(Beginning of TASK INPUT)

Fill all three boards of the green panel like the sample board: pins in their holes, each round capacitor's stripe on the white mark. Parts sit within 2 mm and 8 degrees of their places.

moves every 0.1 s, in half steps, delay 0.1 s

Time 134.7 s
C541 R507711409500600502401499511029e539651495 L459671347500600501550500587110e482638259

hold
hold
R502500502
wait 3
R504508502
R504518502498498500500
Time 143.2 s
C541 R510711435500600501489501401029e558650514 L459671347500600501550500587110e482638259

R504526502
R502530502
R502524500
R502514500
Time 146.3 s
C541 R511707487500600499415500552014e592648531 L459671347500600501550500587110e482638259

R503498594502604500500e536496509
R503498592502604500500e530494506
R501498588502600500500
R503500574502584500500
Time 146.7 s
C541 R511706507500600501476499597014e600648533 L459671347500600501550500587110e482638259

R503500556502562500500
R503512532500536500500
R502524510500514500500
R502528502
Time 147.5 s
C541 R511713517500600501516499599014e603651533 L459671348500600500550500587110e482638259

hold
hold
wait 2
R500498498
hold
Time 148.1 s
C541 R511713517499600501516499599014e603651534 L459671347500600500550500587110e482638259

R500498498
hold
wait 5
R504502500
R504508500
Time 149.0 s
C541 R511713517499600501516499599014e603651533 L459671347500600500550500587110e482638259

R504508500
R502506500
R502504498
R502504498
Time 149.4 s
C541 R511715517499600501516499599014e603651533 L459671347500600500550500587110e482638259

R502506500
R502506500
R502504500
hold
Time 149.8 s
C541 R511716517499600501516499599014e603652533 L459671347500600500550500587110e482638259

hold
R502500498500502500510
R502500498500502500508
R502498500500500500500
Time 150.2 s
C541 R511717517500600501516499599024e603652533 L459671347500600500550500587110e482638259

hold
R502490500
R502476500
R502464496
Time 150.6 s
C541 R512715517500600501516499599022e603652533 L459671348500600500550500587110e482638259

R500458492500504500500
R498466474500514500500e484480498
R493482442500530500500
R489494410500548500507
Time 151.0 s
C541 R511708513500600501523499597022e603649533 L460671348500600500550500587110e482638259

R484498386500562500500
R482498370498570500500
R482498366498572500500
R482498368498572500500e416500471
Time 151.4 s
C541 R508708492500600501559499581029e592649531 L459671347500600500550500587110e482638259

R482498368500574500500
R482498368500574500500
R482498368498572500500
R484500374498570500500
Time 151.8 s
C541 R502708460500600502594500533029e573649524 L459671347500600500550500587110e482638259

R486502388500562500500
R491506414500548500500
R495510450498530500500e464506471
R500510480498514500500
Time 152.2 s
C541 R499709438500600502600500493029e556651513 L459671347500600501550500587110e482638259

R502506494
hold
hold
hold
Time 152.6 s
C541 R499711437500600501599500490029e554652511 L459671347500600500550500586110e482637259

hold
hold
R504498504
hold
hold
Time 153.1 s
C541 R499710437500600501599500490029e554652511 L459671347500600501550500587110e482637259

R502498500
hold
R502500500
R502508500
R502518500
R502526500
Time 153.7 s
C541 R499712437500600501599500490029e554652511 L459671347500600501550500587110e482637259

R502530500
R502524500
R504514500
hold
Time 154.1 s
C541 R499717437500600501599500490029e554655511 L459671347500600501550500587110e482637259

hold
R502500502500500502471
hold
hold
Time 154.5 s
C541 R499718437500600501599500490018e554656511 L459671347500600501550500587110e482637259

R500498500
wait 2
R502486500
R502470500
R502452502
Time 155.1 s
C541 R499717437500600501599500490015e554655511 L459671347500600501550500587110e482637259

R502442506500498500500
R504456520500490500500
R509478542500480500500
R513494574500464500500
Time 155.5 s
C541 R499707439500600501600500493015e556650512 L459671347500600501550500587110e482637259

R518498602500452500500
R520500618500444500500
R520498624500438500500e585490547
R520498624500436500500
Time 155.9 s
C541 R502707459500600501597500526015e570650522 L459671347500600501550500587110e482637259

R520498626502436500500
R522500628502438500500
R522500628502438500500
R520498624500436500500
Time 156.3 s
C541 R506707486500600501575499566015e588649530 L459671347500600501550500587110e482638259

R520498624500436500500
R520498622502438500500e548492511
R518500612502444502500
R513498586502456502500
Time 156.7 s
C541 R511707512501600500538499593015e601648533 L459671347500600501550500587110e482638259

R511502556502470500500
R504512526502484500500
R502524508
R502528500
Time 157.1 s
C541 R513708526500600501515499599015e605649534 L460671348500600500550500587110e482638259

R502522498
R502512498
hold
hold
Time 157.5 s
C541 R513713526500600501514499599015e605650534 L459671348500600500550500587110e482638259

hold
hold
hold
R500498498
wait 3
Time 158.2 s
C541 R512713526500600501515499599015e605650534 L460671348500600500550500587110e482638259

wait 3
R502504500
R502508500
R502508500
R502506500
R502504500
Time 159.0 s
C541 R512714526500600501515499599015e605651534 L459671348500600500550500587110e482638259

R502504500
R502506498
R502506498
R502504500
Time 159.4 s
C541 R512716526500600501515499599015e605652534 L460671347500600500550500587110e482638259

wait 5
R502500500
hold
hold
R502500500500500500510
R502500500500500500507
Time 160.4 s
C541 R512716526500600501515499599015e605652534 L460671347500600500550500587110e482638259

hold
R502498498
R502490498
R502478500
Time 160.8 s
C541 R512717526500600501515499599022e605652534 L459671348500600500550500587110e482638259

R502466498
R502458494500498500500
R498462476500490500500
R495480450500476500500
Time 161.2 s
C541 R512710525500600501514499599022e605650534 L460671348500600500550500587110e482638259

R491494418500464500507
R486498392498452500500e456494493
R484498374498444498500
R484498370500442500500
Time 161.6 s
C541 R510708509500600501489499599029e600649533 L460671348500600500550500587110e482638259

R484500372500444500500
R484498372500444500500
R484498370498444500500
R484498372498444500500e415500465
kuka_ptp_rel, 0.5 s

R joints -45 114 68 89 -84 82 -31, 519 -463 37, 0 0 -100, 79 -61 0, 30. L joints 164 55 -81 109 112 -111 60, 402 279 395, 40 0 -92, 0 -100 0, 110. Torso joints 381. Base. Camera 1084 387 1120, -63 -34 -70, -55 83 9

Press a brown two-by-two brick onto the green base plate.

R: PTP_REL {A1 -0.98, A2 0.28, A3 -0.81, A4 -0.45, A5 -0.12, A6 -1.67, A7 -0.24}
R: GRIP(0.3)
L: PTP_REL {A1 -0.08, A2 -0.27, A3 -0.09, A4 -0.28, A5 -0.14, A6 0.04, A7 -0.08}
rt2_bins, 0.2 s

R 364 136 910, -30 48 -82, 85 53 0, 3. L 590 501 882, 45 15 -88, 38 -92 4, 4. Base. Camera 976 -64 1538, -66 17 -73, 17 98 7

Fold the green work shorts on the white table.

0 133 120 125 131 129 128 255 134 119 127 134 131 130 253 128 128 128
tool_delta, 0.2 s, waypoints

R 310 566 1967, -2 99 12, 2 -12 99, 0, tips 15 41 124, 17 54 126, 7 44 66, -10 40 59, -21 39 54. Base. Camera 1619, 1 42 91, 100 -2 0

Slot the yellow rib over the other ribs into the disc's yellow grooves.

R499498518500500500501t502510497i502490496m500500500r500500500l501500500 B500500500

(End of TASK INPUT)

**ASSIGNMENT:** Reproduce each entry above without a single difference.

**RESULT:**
Fill all three boards of the green panel like the sample board: pins in their holes, each round capacitor's stripe on the white mark. Parts sit within 2 mm and 8 degrees of their places.

moves every 0.1 s, in half steps, delay 0.1 s

Time 134.7 s
C541 R507711409500600502401499511029e539651495 L459671347500600501550500587110e482638259

hold
hold
R502500502
wait 3
R504508502
R504518502498498500500
Time 143.2 s
C541 R510711435500600501489501401029e558650514 L459671347500600501550500587110e482638259

R504526502
R502530502
R502524500
R502514500
Time 146.3 s
C541 R511707487500600499415500552014e592648531 L459671347500600501550500587110e482638259

R503498594502604500500e536496509
R503498592502604500500e530494506
R501498588502600500500
R503500574502584500500
Time 146.7 s
C541 R511706507500600501476499597014e600648533 L459671347500600501550500587110e482638259

R503500556502562500500
R503512532500536500500
R502524510500514500500
R502528502
Time 147.5 s
C541 R511713517500600501516499599014e603651533 L459671348500600500550500587110e482638259

hold
hold
wait 2
R500498498
hold
Time 148.1 s
C541 R511713517499600501516499599014e603651534 L459671347500600500550500587110e482638259

R500498498
hold
wait 5
R504502500
R504508500
Time 149.0 s
C541 R511713517499600501516499599014e603651533 L459671347500600500550500587110e482638259

R504508500
R502506500
R502504498
R502504498
Time 149.4 s
C541 R511715517499600501516499599014e603651533 L459671347500600500550500587110e482638259

R502506500
R502506500
R502504500
hold
Time 149.8 s
C541 R511716517499600501516499599014e603652533 L459671347500600500550500587110e482638259

hold
R502500498500502500510
R502500498500502500508
R502498500500500500500
Time 150.2 s
C541 R511717517500600501516499599024e603652533 L459671347500600500550500587110e482638259

hold
R502490500
R502476500
R502464496
Time 150.6 s
C541 R512715517500600501516499599022e603652533 L459671348500600500550500587110e482638259

R500458492500504500500
R498466474500514500500e484480498
R493482442500530500500
R489494410500548500507
Time 151.0 s
C541 R511708513500600501523499597022e603649533 L460671348500600500550500587110e482638259

R484498386500562500500
R482498370498570500500
R482498366498572500500
R482498368498572500500e416500471
Time 151.4 s
C541 R508708492500600501559499581029e592649531 L459671347500600500550500587110e482638259

R482498368500574500500
R482498368500574500500
R482498368498572500500
R484500374498570500500
Time 151.8 s
C541 R502708460500600502594500533029e573649524 L459671347500600500550500587110e482638259

R486502388500562500500
R491506414500548500500
R495510450498530500500e464506471
R500510480498514500500
Time 152.2 s
C541 R499709438500600502600500493029e556651513 L459671347500600501550500587110e482638259

R502506494
hold
hold
hold
Time 152.6 s
C541 R499711437500600501599500490029e554652511 L459671347500600500550500586110e482637259

hold
hold
R504498504
hold
hold
Time 153.1 s
C541 R499710437500600501599500490029e554652511 L459671347500600501550500587110e482637259

R502498500
hold
R502500500
R502508500
R502518500
R502526500
Time 153.7 s
C541 R499712437500600501599500490029e554652511 L459671347500600501550500587110e482637259

R502530500
R502524500
R504514500
hold
Time 154.1 s
C541 R499717437500600501599500490029e554655511 L459671347500600501550500587110e482637259

hold
R502500502500500502471
hold
hold
Time 154.5 s
C541 R499718437500600501599500490018e554656511 L459671347500600501550500587110e482637259

R500498500
wait 2
R502486500
R502470500
R502452502
Time 155.1 s
C541 R499717437500600501599500490015e554655511 L459671347500600501550500587110e482637259

R502442506500498500500
R504456520500490500500
R509478542500480500500
R513494574500464500500
Time 155.5 s
C541 R499707439500600501600500493015e556650512 L459671347500600501550500587110e482637259

R518498602500452500500
R520500618500444500500
R520498624500438500500e585490547
R520498624500436500500
Time 155.9 s
C541 R502707459500600501597500526015e570650522 L459671347500600501550500587110e482637259

R520498626502436500500
R522500628502438500500
R522500628502438500500
R520498624500436500500
Time 156.3 s
C541 R506707486500600501575499566015e588649530 L459671347500600501550500587110e482638259

R520498624500436500500
R520498622502438500500e548492511
R518500612502444502500
R513498586502456502500
Time 156.7 s
C541 R511707512501600500538499593015e601648533 L459671347500600501550500587110e482638259

R511502556502470500500
R504512526502484500500
R502524508
R502528500
Time 157.1 s
C541 R513708526500600501515499599015e605649534 L460671348500600500550500587110e482638259

R502522498
R502512498
hold
hold
Time 157.5 s
C541 R513713526500600501514499599015e605650534 L459671348500600500550500587110e482638259

hold
hold
hold
R500498498
wait 3
Time 158.2 s
C541 R512713526500600501515499599015e605650534 L460671348500600500550500587110e482638259

wait 3
R502504500
R502508500
R502508500
R502506500
R502504500
Time 159.0 s
C541 R512714526500600501515499599015e605651534 L459671348500600500550500587110e482638259

R502504500
R502506498
R502506498
R502504500
Time 159.4 s
C541 R512716526500600501515499599015e605652534 L460671347500600500550500587110e482638259

wait 5
R502500500
hold
hold
R502500500500500500510
R502500500500500500507
Time 160.4 s
C541 R512716526500600501515499599015e605652534 L460671347500600500550500587110e482638259

hold
R502498498
R502490498
R502478500
Time 160.8 s
C541 R512717526500600501515499599022e605652534 L459671348500600500550500587110e482638259

R502466498
R502458494500498500500
R498462476500490500500
R495480450500476500500
Time 161.2 s
C541 R512710525500600501514499599022e605650534 L460671348500600500550500587110e482638259

R491494418500464500507
R486498392498452500500e456494493
R484498374498444498500
R484498370500442500500
Time 161.6 s
C541 R510708509500600501489499599029e600649533 L460671348500600500550500587110e482638259

R484500372500444500500
R484498372500444500500
R484498370498444500500
R484498372498444500500e415500465
kuka_ptp_rel, 0.5 s

R joints -45 114 68 89 -84 82 -31, 519 -463 37, 0 0 -100, 79 -61 0, 30. L joints 164 55 -81 109 112 -111 60, 402 279 395, 40 0 -92, 0 -100 0, 110. Torso joints 381. Base. Camera 1084 387 1120, -63 -34 -70, -55 83 9

Press a brown two-by-two brick onto the green base plate.

R: PTP_REL {A1 -0.98, A2 0.28, A3 -0.81, A4 -0.45, A5 -0.12, A6 -1.67, A7 -0.24}
R: GRIP(0.3)
L: PTP_REL {A1 -0.08, A2 -0.27, A3 -0.09, A4 -0.28, A5 -0.14, A6 0.04, A7 -0.08}
rt2_bins, 0.2 s

R 364 136 910, -30 48 -82, 85 53 0, 3. L 590 501 882, 45 15 -88, 38 -92 4, 4. Base. Camera 976 -64 1538, -66 17 -73, 17 98 7

Fold the green work shorts on the white table.

0 133 120 125 131 129 128 255 134 119 127 134 131 130 253 128 128 128
tool_delta, 0.2 s, waypoints

R 310 566 1967, -2 99 12, 2 -12 99, 0, tips 15 41 124, 17 54 126, 7 44 66, -10 40 59, -21 39 54. Base. Camera 1619, 1 42 91, 100 -2 0

Slot the yellow rib over the other ribs into the disc's yellow grooves.

R499498518500500500501t502510497i502490496m500500500r500500500l501500500 B500500500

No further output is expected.